Prima il Ministero della Salute ha emanato solo ad agosto il decreto sulle Commissioni d’Albo già pronto a febbraio. Poi il 21 settembre la Federazione nazionale Ordini TSRM-PSTRP ci convoca in una seduta straordinaria, lunga quanto inconcludente, per presentarci un regolamento elettorale scritto insieme al CONAPS del quale chissà quando vedremo mai la fine. E per chiudere in bellezza, il regolamento elettorale incompiuto è diventato l’ulteriore elemento per non eleggere le Commissioni d’Albo.
Con 250 mila euro in media per ogni Ordine, si può aspettare.
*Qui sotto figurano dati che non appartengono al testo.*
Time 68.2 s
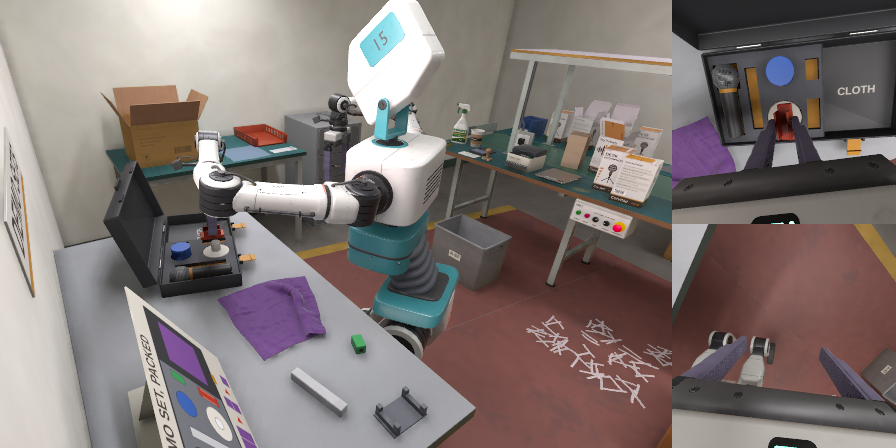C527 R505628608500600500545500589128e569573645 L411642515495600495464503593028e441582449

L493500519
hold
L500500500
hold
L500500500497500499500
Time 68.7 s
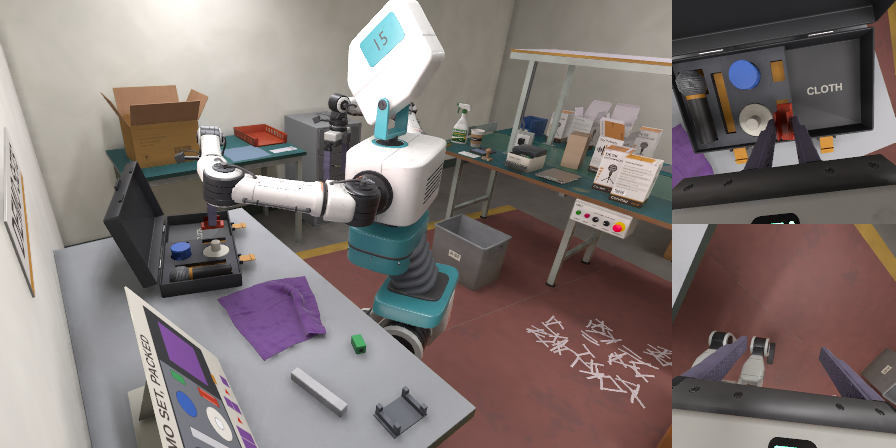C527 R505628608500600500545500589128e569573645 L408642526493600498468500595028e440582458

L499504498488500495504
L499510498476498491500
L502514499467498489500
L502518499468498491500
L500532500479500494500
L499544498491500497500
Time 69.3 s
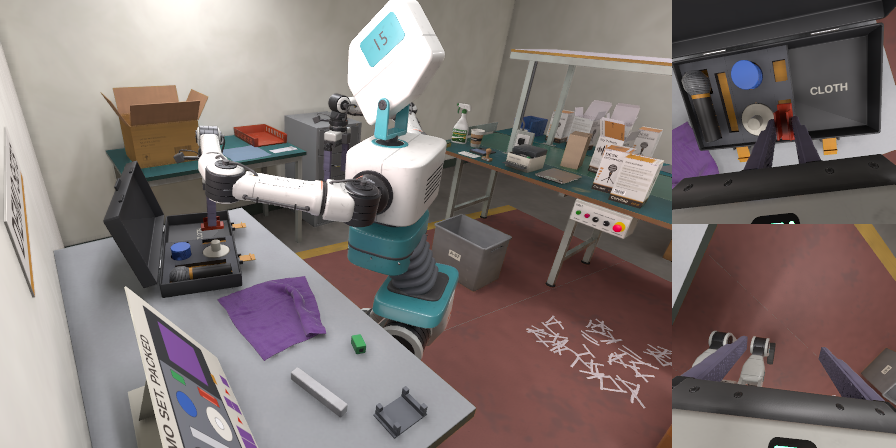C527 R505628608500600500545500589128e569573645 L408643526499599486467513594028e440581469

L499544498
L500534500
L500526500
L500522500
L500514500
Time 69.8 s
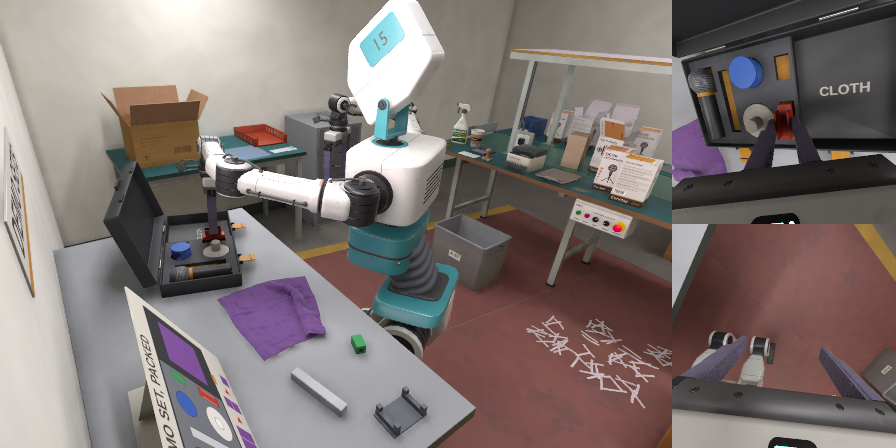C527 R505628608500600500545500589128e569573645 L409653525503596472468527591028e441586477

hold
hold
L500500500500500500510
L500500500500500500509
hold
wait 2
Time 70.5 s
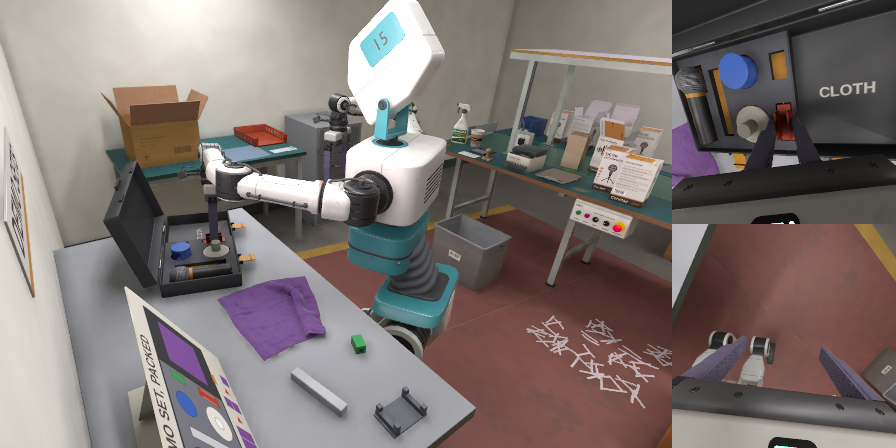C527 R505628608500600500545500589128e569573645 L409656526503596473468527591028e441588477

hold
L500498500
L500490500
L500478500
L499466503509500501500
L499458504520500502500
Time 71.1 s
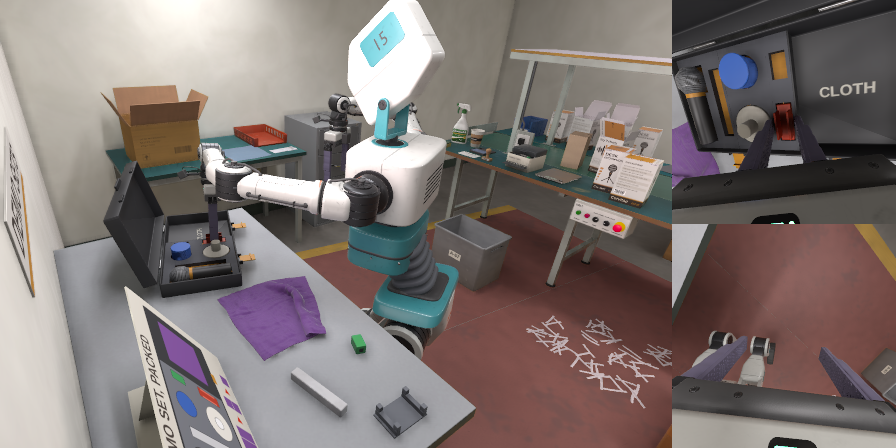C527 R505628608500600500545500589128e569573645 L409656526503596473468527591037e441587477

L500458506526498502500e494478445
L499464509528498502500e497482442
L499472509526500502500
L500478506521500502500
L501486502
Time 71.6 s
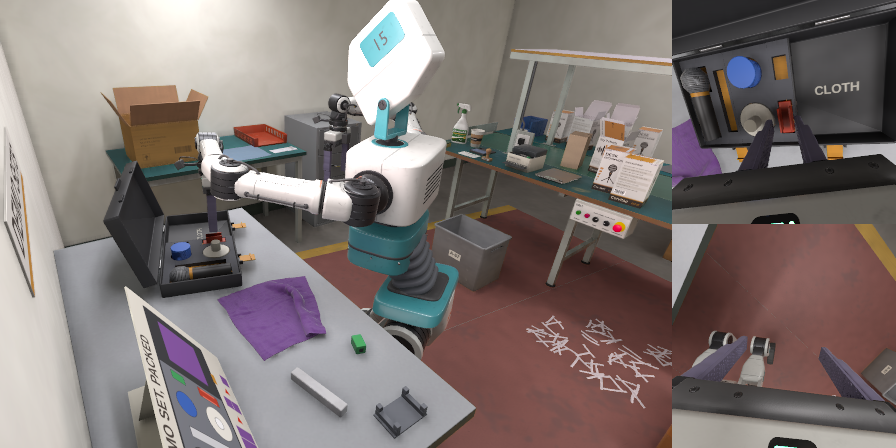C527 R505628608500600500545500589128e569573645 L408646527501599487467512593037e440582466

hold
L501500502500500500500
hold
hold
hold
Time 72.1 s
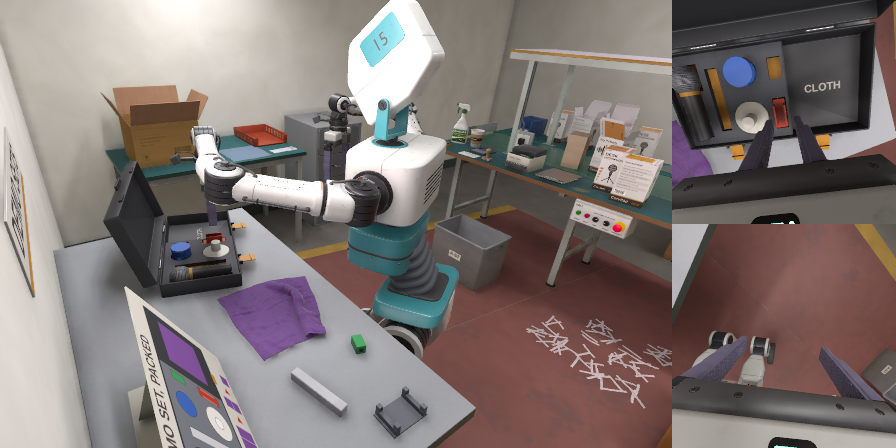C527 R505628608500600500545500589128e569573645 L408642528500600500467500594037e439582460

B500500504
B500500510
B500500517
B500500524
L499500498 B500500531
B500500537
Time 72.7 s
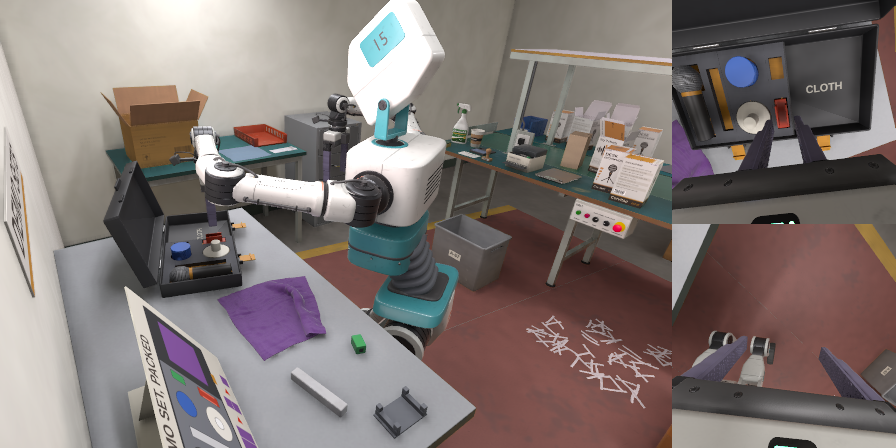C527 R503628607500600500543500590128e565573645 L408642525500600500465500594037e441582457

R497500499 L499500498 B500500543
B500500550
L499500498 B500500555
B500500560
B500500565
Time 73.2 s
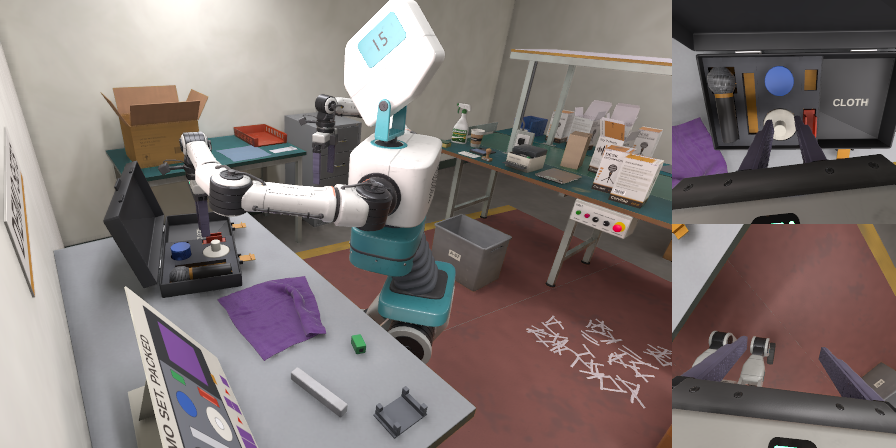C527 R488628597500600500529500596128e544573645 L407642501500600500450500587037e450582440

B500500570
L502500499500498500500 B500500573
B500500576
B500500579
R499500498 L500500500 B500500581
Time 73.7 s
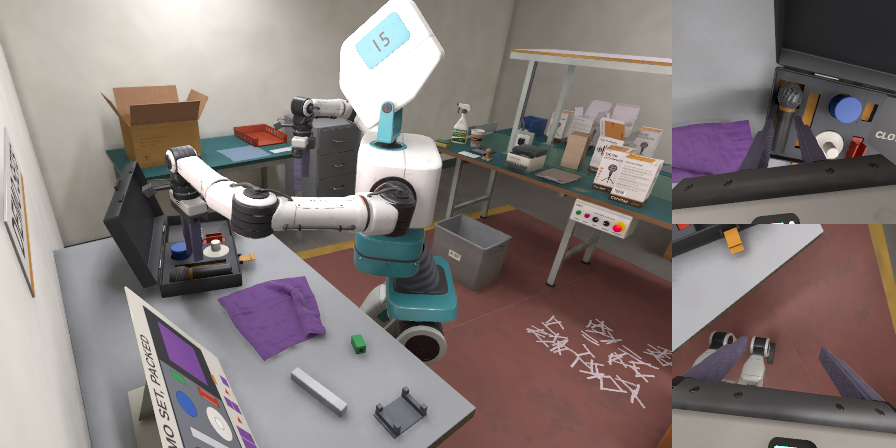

Anche con il rischio reale di andare oltre dicembre: occorrono infatti almeno 5 settimane dal momento dell’invio degli inviti per l’assemblea elettorale al giorno del voto in terza convocazione. L’alternativa è non fare nessuna campagna elettorale!

Eppure gli elementi per andare a votare ci sono tutti. A Foggia le elezioni si terranno a novembre (leggere qui). Anche se, ancora una volta, i rappresentanti nelle sedute di laurea autunnali (400€ ciascuno) saranno ad appannaggio delle AMR.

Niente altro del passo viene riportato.